None of us ever took any notice, but as the years of our lives rolled on and took their toll, we knew what he meant. How many of us forgot his warning as we studied Old Heaney's new set of girly magazines? Out of all of us, only a couple had cause to believe old Sickle Saunders homily, in later life. He delivered it, on every boyhood Wednesday.
"Love only lasts three weeks, boys," Sickle Saunders would yell, making his tin dustbin quiver. "Remember that or you'll spend the rest of your rotten lives trying to recapture a dream and diggin' fer potatoes."
And as for Old Heaney, he was still arguing with Sickle Saunders when he gave us all a short back and sides just before we went off, as conscripts, to join the army.

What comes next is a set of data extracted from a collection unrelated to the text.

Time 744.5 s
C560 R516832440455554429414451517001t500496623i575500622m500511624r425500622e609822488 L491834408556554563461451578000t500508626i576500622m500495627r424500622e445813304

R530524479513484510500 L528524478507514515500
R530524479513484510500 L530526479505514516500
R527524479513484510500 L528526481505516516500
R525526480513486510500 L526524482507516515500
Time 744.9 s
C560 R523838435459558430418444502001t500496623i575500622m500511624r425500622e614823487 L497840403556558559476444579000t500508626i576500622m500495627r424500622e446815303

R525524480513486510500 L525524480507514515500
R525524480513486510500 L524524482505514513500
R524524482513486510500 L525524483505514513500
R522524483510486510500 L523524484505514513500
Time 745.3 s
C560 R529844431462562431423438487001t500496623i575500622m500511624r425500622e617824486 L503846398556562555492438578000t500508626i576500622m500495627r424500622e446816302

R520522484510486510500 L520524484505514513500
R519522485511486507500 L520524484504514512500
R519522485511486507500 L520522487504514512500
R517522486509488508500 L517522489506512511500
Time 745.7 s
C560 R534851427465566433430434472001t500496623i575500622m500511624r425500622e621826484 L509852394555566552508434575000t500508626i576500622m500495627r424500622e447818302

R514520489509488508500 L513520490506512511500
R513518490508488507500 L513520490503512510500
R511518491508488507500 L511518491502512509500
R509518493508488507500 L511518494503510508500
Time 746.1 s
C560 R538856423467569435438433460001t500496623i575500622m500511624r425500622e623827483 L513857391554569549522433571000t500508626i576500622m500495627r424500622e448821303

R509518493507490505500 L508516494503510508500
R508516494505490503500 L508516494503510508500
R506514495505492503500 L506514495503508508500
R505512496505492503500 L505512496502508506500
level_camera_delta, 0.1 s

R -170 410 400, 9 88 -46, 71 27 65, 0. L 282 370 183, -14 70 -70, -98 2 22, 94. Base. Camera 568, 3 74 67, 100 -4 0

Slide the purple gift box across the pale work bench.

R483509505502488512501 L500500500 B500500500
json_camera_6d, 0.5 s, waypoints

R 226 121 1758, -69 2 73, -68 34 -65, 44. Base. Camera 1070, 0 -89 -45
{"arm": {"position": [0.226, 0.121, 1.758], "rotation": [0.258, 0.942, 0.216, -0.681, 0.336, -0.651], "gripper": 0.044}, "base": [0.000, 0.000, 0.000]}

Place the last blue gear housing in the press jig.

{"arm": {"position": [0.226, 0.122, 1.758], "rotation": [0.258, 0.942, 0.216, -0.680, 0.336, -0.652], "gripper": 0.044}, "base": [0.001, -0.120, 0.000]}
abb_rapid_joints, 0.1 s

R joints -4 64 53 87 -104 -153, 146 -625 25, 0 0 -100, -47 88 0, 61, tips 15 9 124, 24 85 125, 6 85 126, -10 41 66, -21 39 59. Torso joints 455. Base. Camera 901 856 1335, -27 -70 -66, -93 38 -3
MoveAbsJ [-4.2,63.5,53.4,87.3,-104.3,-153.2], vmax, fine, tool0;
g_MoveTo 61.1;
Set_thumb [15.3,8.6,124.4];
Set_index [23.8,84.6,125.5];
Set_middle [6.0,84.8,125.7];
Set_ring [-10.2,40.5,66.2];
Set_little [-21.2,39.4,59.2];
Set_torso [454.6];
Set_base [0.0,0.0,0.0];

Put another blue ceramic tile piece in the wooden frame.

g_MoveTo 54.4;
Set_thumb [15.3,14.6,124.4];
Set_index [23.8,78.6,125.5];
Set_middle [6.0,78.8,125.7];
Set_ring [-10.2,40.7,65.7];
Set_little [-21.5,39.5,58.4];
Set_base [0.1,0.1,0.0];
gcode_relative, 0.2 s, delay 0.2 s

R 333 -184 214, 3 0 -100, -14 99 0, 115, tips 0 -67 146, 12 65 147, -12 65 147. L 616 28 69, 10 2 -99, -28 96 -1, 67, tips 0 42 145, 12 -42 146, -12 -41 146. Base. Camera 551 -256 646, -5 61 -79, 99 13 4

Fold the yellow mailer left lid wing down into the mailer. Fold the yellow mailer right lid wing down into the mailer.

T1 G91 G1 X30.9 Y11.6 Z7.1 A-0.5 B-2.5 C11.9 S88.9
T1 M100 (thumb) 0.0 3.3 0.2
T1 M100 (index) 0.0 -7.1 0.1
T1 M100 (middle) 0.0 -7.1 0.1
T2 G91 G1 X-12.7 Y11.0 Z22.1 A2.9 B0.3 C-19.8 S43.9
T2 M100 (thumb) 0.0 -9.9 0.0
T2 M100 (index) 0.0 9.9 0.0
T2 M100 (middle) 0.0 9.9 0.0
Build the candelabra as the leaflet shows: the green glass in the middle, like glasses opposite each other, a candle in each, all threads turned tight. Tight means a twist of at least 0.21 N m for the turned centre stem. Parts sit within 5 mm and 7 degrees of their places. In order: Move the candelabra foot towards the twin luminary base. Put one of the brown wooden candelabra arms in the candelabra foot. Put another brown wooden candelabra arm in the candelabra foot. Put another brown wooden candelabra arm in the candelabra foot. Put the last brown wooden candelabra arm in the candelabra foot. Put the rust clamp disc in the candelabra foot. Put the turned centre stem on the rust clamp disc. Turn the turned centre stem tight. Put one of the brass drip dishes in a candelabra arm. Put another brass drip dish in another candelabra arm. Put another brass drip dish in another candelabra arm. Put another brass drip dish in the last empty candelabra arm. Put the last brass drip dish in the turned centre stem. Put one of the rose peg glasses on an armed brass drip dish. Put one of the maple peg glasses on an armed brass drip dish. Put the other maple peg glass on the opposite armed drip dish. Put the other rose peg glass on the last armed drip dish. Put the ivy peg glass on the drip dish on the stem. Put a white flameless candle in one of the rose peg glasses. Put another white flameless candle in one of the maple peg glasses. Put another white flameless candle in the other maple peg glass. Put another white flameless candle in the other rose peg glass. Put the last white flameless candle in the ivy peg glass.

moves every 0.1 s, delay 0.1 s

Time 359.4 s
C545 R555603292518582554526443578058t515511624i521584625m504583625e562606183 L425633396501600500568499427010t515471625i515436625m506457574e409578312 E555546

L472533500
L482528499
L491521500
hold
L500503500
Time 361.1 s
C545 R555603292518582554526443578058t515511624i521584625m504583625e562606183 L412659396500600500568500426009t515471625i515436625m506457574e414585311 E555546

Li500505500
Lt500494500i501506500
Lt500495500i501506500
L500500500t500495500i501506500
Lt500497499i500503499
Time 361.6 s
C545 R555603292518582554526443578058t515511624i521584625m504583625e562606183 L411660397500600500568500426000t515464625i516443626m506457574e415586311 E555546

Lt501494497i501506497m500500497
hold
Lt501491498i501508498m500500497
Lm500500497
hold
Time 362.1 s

When we came back, Old Heaney and Sickle Saunders had long gone. A new unisex saloon stood in the place where the men's barber's shop had once been. All the books inside were about how best to feed babies. And all the village girls had lost their rusty turpentine cans. They looked as good as women anywhere, except for a few who had painted the nails on their coal-shovel hands a deep and bloody red. Their hairy and knobbly legs sticking out from under their tiny mini skirts made us all take the train back to London and the hardness army life, within a week. But what wonderful week's leave we had.
The Vicar organised a barn dance in the village hall and we all tasted the lavender sweetness of our village girls and knew then forever that London women's sophistication was as brittle as glass compared to the soft and gentle warmth that would call to us from home when some of us were to lie alone in foreign fields without a wife to keep us company in years to come. Sickle Saunders knew that and at last had married Mary and had gone to live near Farley Farm on the other side of Luton. He had been pleased to distraction when Mary had shown him how she could carry a dozen eggs in each hand.
As for Old Heaney, no one would recognise him now, dressed in his pink suit in Soho. His new establishment was said to cater to Royalty and politicians. He did, however, have a weird statue of a monkey sitting on the lid of his wonderful new, gold plated dustbin, placed just outside, by his fancy barber's plate glass shop door.